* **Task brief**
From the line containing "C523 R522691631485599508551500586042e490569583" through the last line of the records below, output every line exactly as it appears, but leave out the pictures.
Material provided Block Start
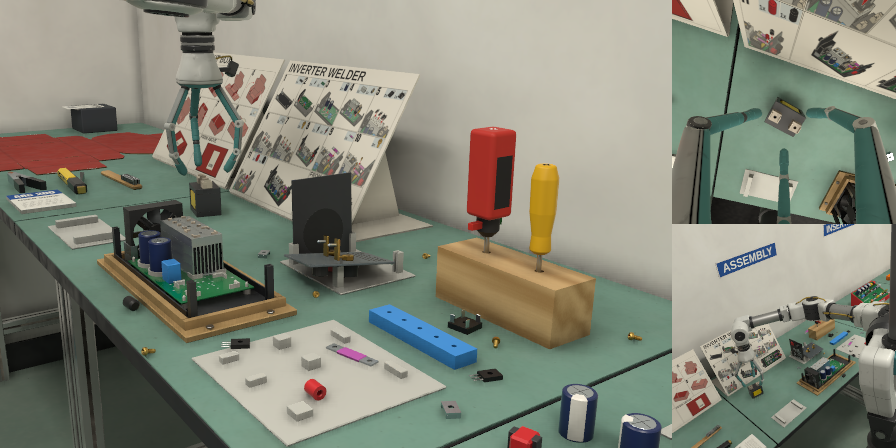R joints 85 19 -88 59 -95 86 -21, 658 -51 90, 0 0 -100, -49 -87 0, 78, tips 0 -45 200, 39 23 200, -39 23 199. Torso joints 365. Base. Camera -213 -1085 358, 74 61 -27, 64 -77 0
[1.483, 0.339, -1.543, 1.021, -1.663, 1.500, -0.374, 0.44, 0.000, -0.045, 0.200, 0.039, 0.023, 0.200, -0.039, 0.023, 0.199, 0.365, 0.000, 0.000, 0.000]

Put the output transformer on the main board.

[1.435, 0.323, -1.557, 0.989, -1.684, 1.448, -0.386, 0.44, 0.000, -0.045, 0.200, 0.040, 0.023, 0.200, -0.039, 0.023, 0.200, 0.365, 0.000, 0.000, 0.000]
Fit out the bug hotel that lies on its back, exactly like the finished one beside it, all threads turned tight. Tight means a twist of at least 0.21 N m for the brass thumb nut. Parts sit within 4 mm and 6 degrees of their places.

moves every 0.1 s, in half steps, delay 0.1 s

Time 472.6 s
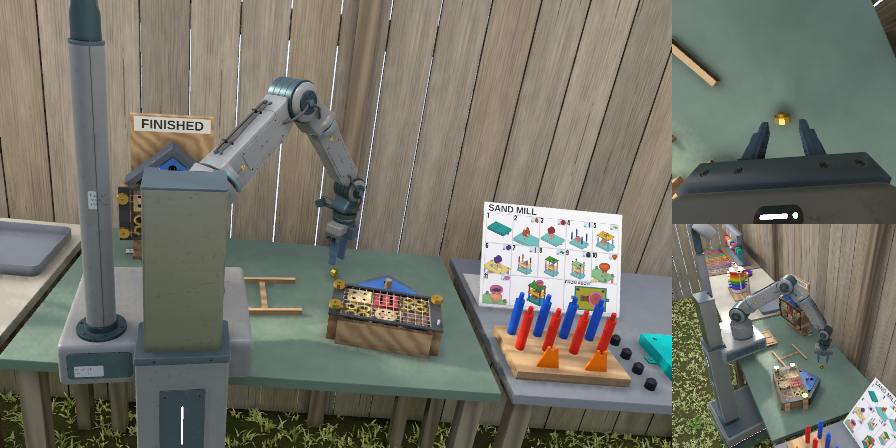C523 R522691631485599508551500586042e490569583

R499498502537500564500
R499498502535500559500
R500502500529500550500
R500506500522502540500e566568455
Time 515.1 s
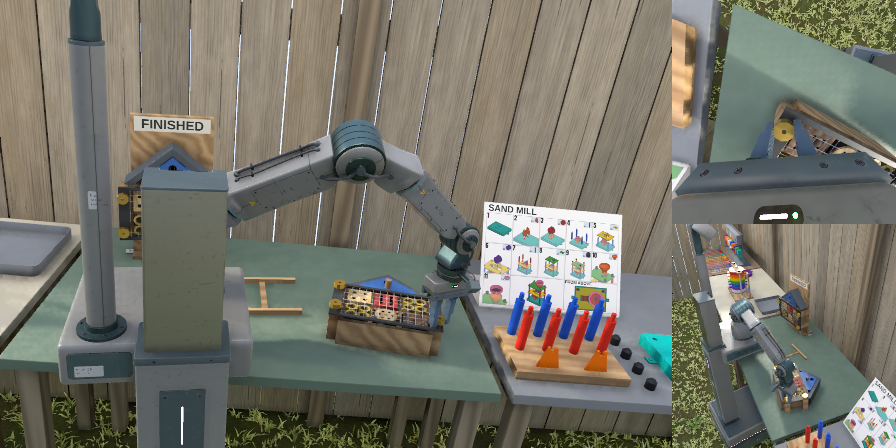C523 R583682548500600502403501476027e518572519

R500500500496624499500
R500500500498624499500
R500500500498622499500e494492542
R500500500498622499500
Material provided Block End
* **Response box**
C523 R522691631485599508551500586042e490569583

R499498502537500564500
R499498502535500559500
R500502500529500550500
R500506500522502540500e566568455
Time 515.1 s
C523 R583682548500600502403501476027e518572519

R500500500496624499500
R500500500498624499500
R500500500498622499500e494492542
R500500500498622499500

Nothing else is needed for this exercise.